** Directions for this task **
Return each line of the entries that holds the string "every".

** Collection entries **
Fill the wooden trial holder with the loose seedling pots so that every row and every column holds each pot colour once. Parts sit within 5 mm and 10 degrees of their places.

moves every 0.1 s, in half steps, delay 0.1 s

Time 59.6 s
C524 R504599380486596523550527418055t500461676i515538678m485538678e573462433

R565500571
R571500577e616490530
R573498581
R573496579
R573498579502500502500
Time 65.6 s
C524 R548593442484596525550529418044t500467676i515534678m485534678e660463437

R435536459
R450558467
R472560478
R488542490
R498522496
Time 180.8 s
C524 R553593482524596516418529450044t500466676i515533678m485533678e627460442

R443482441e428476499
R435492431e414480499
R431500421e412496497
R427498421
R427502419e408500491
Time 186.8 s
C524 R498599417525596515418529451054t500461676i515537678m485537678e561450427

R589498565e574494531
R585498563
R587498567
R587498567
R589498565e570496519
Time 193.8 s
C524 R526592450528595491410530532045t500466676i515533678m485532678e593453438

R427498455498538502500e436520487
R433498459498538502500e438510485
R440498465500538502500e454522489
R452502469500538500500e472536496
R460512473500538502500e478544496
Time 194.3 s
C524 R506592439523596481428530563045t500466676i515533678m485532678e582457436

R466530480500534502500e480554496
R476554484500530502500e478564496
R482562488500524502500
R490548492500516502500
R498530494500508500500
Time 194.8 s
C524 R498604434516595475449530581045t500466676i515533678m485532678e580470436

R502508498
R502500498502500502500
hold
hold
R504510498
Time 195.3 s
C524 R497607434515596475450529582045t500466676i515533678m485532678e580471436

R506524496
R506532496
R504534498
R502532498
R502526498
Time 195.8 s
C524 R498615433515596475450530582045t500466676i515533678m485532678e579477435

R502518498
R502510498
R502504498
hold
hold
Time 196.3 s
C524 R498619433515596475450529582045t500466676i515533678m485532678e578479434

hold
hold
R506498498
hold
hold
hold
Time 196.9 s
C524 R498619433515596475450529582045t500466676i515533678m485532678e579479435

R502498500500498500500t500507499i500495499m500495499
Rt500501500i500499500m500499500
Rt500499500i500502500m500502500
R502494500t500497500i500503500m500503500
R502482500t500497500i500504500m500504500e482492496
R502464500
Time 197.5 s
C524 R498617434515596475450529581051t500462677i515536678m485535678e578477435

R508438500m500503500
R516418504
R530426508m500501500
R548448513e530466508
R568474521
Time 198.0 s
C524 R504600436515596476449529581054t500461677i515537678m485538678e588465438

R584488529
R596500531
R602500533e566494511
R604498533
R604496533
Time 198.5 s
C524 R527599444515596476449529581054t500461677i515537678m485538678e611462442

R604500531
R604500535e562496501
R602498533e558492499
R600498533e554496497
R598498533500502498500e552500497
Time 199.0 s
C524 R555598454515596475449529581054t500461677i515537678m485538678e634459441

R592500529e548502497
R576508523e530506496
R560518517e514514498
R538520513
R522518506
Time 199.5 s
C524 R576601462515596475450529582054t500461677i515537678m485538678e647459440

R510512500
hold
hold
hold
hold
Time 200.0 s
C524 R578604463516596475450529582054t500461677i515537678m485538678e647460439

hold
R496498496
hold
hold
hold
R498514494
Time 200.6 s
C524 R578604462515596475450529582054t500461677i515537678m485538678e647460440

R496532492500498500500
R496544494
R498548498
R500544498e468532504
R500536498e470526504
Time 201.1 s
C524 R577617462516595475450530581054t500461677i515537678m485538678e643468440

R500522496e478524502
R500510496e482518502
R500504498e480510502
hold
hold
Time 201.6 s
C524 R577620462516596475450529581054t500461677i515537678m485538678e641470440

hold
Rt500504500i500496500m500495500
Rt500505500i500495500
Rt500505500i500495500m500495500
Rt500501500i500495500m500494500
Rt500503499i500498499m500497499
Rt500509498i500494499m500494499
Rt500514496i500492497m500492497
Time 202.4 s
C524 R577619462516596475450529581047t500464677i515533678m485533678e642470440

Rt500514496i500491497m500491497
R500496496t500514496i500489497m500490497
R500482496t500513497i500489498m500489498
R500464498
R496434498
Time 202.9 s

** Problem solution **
Fill the wooden trial holder with the loose seedling pots so that every row and every column holds each pot colour once. Parts sit within 5 mm and 10 degrees of their places.
moves every 0.1 s, in half steps, delay 0.1 s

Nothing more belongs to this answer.